Dr. Tiller -- recently acquitted of violating the state's late-term abortion laws -- was shot and killed Sunday morning in the lobby of Reformation Lutheran Church in Wichita.

Since first performing abortions after the monumental U.S. Supreme Court Roe v. Wade decision in 1973, Dr. Tiller had been threatened, shot, his Women's Health Care Services clinic bombed.

Despite the assaults against him by people who believed what he did was murder, he continued to make available what he thought was right, friends say: a woman's right to choose.

"He was far too committed to what he did to let all of those situations -- and there were many and they were constant -- stop him because he had a commitment to his patients," said Peggy Bowman, who served as his spokeswoman in the 1990s.

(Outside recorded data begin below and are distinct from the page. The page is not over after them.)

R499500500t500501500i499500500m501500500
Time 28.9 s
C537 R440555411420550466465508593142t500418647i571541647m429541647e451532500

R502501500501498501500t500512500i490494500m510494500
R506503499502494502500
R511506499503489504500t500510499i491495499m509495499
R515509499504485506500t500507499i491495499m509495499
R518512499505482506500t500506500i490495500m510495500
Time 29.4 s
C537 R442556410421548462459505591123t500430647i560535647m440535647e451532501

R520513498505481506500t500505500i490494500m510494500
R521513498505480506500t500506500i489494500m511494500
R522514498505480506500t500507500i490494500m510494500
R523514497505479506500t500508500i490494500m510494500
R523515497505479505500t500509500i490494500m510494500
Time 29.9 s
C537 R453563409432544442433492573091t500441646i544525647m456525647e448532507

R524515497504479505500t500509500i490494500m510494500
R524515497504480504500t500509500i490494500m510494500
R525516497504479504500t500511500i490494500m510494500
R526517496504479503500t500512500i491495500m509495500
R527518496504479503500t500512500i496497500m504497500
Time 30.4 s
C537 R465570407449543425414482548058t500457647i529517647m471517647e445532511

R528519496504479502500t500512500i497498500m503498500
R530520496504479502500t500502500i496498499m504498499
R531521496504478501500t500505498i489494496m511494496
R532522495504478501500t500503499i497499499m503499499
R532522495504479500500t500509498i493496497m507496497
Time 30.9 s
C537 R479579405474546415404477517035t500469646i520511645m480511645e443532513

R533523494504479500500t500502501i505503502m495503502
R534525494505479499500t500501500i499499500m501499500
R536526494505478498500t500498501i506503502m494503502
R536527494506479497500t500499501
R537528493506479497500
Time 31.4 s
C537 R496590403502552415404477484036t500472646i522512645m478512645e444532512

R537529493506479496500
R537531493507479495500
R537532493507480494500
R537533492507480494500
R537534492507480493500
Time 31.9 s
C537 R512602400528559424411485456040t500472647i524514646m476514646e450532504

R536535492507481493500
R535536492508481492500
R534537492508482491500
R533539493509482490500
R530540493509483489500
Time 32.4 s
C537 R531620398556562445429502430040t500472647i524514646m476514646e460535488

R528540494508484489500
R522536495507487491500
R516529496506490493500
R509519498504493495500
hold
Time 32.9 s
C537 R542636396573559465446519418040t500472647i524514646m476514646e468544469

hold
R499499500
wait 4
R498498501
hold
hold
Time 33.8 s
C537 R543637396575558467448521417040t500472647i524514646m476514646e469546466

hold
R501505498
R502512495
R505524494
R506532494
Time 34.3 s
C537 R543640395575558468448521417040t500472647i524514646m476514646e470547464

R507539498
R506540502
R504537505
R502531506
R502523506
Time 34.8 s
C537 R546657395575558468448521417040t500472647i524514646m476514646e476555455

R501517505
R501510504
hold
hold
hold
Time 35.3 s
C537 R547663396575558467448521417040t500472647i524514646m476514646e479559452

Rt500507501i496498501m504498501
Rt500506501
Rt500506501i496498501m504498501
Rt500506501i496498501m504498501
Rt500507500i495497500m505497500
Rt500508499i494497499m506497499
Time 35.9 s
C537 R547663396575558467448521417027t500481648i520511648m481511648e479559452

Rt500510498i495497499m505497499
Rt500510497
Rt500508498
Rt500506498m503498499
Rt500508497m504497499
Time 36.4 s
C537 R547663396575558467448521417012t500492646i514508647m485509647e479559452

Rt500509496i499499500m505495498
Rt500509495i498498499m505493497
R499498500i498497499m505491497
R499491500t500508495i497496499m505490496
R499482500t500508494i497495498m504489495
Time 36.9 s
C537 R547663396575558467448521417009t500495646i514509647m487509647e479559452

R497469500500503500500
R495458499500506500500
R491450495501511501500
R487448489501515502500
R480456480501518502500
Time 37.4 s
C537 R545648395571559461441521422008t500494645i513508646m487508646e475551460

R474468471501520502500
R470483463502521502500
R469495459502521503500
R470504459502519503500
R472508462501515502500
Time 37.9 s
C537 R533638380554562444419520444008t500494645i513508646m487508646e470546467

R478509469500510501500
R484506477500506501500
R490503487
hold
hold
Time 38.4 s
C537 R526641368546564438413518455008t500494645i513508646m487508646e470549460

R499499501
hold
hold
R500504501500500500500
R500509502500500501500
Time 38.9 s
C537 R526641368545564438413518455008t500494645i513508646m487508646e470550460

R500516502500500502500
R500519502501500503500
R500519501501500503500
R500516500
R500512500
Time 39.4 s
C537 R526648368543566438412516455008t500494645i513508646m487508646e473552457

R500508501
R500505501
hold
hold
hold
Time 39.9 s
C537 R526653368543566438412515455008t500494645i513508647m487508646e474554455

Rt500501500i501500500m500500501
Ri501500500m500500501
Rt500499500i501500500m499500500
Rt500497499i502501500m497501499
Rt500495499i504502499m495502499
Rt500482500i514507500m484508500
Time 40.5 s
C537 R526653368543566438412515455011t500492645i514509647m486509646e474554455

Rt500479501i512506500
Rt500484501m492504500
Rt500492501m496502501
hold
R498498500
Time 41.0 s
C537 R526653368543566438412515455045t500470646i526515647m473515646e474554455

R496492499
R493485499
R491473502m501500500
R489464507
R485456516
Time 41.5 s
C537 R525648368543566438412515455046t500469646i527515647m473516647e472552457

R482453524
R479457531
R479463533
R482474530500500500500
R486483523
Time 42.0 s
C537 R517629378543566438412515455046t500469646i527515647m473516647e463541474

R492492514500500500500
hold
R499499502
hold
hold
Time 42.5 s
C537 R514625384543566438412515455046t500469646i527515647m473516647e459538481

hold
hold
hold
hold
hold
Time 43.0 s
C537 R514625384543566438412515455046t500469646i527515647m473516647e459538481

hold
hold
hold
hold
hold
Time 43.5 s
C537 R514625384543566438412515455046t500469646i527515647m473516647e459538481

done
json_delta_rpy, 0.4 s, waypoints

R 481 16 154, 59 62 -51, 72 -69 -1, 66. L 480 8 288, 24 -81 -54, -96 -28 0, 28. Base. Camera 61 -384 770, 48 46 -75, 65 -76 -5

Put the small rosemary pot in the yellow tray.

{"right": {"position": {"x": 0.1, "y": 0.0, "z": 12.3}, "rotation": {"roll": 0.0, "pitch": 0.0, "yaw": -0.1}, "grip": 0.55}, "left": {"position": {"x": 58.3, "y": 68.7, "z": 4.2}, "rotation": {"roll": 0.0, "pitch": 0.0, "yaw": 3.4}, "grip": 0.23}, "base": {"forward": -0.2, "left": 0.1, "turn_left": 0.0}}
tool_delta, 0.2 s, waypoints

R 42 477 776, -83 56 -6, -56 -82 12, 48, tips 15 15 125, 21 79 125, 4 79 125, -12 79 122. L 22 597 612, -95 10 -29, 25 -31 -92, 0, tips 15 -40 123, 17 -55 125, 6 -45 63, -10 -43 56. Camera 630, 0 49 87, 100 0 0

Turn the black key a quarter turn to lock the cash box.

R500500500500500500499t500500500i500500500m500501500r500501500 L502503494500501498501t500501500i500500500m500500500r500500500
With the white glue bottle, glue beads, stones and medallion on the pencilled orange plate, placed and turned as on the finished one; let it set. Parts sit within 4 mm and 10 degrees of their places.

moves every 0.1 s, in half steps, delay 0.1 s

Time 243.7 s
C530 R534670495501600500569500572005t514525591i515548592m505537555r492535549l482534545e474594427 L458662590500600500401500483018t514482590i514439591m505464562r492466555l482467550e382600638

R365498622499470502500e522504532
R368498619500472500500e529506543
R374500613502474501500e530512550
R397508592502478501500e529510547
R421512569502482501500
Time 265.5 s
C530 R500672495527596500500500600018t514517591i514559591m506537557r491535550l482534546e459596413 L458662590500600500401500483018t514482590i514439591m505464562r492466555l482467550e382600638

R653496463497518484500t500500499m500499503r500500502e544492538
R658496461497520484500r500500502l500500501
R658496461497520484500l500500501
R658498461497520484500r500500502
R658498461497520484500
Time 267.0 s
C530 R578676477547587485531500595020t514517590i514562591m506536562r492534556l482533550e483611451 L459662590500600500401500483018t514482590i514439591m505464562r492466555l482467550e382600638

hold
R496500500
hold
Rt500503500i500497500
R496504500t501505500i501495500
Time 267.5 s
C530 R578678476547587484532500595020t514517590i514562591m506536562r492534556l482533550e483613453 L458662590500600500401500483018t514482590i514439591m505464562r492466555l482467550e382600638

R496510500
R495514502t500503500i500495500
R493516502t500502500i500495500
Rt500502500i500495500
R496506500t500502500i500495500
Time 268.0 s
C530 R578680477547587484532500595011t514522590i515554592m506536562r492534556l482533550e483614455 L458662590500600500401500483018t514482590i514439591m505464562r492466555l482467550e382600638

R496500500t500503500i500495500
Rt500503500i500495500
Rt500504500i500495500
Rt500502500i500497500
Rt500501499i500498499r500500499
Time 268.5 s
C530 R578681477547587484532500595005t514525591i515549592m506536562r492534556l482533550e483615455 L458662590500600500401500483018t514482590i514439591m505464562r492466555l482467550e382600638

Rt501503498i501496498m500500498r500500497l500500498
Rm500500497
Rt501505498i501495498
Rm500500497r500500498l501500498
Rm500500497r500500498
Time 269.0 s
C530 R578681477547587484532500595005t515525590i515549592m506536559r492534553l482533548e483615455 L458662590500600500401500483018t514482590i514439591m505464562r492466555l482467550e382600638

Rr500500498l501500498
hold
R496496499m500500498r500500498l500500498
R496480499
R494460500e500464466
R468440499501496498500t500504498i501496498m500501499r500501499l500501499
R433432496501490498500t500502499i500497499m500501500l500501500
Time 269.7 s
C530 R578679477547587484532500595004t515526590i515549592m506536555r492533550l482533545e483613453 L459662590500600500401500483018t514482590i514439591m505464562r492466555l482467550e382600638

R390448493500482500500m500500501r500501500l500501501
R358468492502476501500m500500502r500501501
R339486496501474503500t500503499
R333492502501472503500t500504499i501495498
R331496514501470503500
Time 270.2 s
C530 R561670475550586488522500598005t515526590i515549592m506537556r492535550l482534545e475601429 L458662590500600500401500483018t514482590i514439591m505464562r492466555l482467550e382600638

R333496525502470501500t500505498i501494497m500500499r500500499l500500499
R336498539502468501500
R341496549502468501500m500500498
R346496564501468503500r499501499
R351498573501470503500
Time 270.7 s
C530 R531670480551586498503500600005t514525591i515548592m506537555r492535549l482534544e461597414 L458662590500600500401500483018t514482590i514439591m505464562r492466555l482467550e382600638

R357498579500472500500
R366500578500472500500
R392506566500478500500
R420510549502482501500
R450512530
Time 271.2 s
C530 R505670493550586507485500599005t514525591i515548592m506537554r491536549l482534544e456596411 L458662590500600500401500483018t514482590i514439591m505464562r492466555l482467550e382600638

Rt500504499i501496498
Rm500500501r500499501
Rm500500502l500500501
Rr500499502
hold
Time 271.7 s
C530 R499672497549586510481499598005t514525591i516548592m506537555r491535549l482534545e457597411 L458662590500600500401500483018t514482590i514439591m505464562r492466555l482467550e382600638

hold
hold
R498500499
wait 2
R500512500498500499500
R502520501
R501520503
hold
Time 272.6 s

Bowman said one only had to read the hundreds of thank-you letters lining the walls of his clinic, Women's Health Care Services, to know how he helped people facing decisions that others never face.

"Dr. Tiller always used to say that women are under the most stress at two times in their lives: when they are pregnant and don't want to be and when they want to be and can't," Bowman said.

A career in medicine

Dr. Tiller hadn't planned to practice in Wichita.

But he returned after a 1970 plane crash killed his parents, sister and brother-in-law, according to a 1986 story in The Wichita Eagle.

Following in his father's footsteps, Dr. Tiller studied medicine at the University of Kansas School of Medicine. He joined the Navy, working as an intern for four years in aerospace medicine and spending more than a year as a Navy flight surgeon.

"I'd never planned to come back to Wichita. I'd never planned to be a family physician," Dr. Tiller said in the 1986 story.

After much of his family died, Dr. Tiller returned to Wichita to take over his father's clinic and care for his grandmother and his sister's 1-year-old child.